Costenot adds, “If you’re at peace with some high-level assumptions about the way markets work, we can tell you that the only things of interest driving optimal policy on robots or Chinese goods should be wage responses across measures of the income distribution, which fortunately Lucky for us, people tried to appreciate it.”

Beyond robotics, a climate-specific approach and more

Aside from the bottom line tax numbers, the study has some additional conclusions about technology and income trends. Perhaps counterintuitively, the research concludes that after many more robots are added to the economy, the impact of each additional robot on wages may actually decrease. At a later stage, botnet taxes could then be reduced further.

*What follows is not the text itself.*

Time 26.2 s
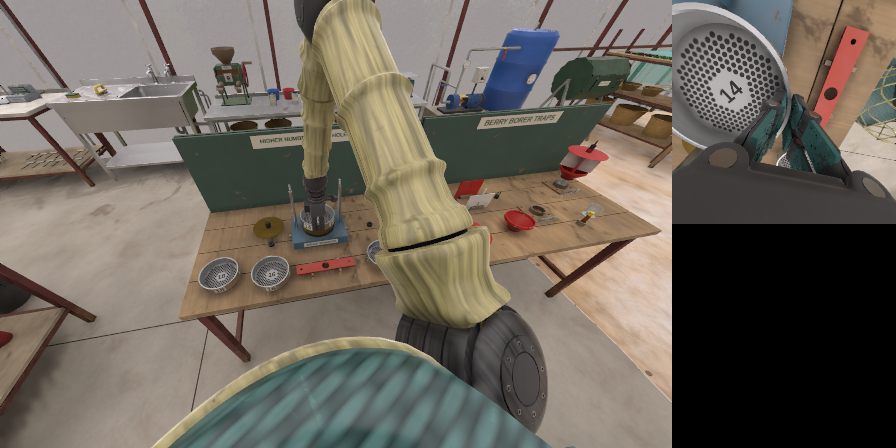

“You can have a situation where we care a lot about redistribution, we have more bots, we have more commerce, but taxes are actually going down,” Costenot says. If the economy is relatively saturated with robots, he adds, “that marginal robot that you get in the economy has less inequality significance.”

The study approach can also be applied to topics besides automation and commerce. There is growing empirical work on, for example, the impact of climate change on income inequality, as well as similar studies on how immigration, education and other things affect wages. Given the increasing empirical data in these areas, the type of modeling that Costinot and Werning perform in this paper can be applied to determine, for example, the appropriate level of carbon taxes, if the goal is to maintain a reasonable income distribution.

“There are so many other applications,” Werning says. “There is a similar logic to those issues, where this methodology can continue.” This points to several other future avenues of research relevant to the current paper.

Meanwhile, for the people who envisioned a heavy tax on bots, they’re “quantitatively right, but quantitatively right,” Werning concludes.